И введя в свое повествование эти исторические детерминанты, писатель сам же делает все возможное, чтобы размыть их, упрятать подальше от глаз, от сознания, погруженного в какую-то животную, доразумную грезу, как бы работающего не корой, а мозжечком: «Маня пела-вела, пела-призывала, точилась, веяла, пересыпалась», «Миля… шипела и дерзко молилась» – поистине «слова рождались пупком внутрь». Повесть – как трехслойный пирог: снизу – анатомия чресел с применением «ненормативной лексики», которой безуспешно придается эпическое звучание; в середке – достоверная казачья одиссея; а сверху – могильный камень переиначенного диамата с разным там «самодвижением понятий» и «антиномичностью противоречий». Скачки вперед-назад по натуральной хронологической шкале не подчинены никакой целесообразности, а имеют, кажется, единственную цель – смешать исторические карты, отнять у любого события несомненность бытия. Впечатление такое, что автор не хочет знать и того, что он доподлинно знает: синдром философской интоксикации включает мистификацию истории, обращаемой в сырье для мудрствования.

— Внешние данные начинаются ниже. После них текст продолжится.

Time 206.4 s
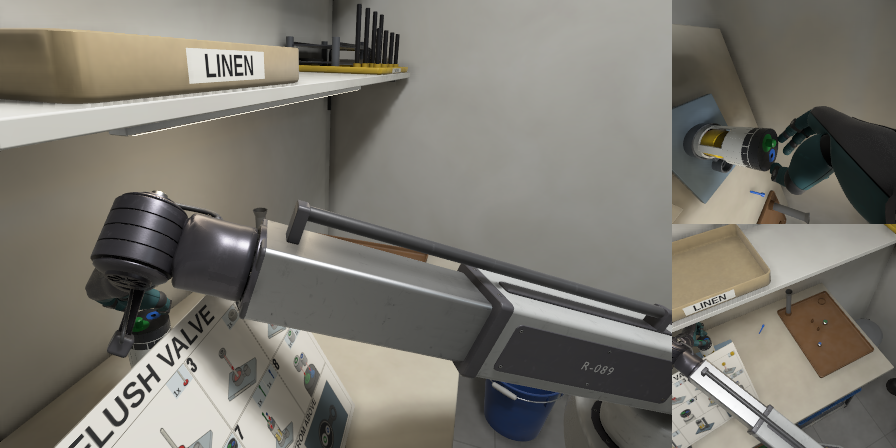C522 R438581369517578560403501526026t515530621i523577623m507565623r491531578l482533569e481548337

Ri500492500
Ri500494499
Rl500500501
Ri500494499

О Шарове, пусть он многого действительно не знает, могу сказать то же самое. Пишет он в «Репетициях» без правил. В повести Гоголя нос исчезает у майора Ковалева 25 марта – в «день Благовещения у католиков».[302] Или: Никон «стал жаловаться, что не может решиться повесить в монастыре свой портрет (!)». Или: «28 апреля ровно через месяц после поздней в 1667 году Пасхи…» (ну как же Пасха, празднуемая в марте – начале апреля, может быть названа поздней, по какому стилю ни считай?).

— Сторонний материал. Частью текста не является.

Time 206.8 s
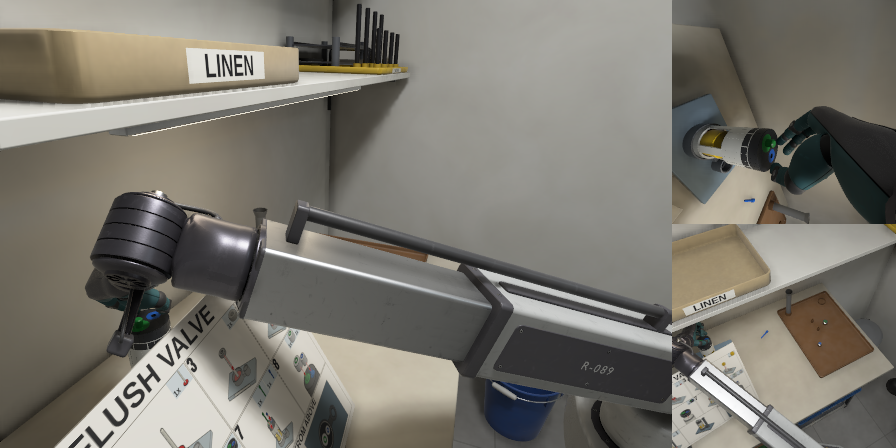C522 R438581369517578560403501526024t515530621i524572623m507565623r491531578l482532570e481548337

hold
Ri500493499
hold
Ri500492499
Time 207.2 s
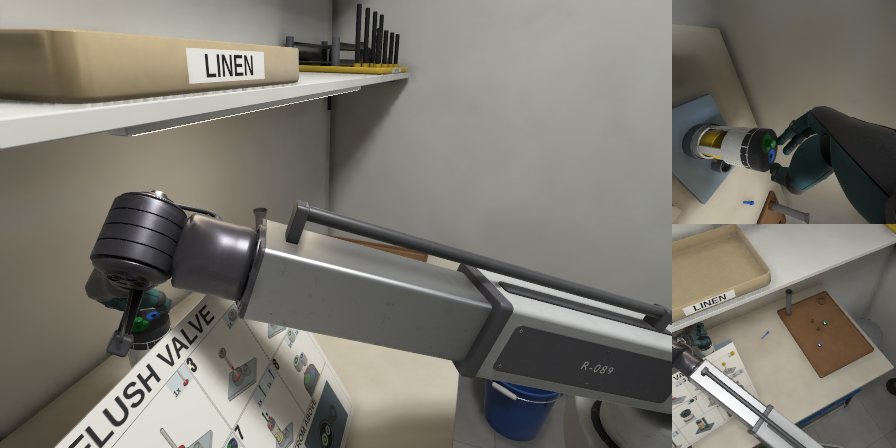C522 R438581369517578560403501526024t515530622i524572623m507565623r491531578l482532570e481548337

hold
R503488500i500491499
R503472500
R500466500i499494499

Сопоставляя такие «мелочи» (мелочи? – как для кого) с кучей подобных же, выловленных в романе «До и во время», прихожу к выводу: Шаров допускает, впускает в текст все это не потому, что ленится заглядывать в энциклопедии и справочники, и не потому, что был когда-то не слишком внимательным студентом истфака, а потому, что в нем, и это типично, живет воля к принципиальному пренебрежению реалиями. Свою мифологию он развертывает на культурно-историческом пространстве Руси начиная со времен Никона и раскола – но не желает брать на себя по отношению к этому пространству даже обязательств внешней вежливости. Какими бы невегласами, суеверами и двоеверами ни были русские христиане – православные или старообрядцы, – они все же знали, что чаемое ими второе пришествие Спасителя не должно стать повторением Его распятия, а грядет «со славою» и что, однажды воплотившись, Бог-Слово не станет при конце времен перевоплощаться в какое-нибудь еще не опознанное лицо (даже хлыстовство не столь примитивно, и только сегодня, в пору одичания, для такого хода мысли находится шанс – ср. с сектой «виссарионовцев»). Однако, не допусти Шаров всего этого недопустимого, рухнул бы его многозначительный сюжет вместе с «околояновской» (имею в виду Александра Янова) историософией. И оказались бы невозможны такие вот места, на которых этот сюжет держится: Никон «мог думать, что именно в нем воплотится Христос… разделяя уверенность многих русских в том, что Христос воплотится, когда придет время… в одном из них»; француз же на эту роль не подходит, ибо «не может быть Сыном Божьим», зато что касается еврейского мальчика, любовника бродячей актерки, тут Никон «сразу же поверил, что Рувим был Христом». Уф!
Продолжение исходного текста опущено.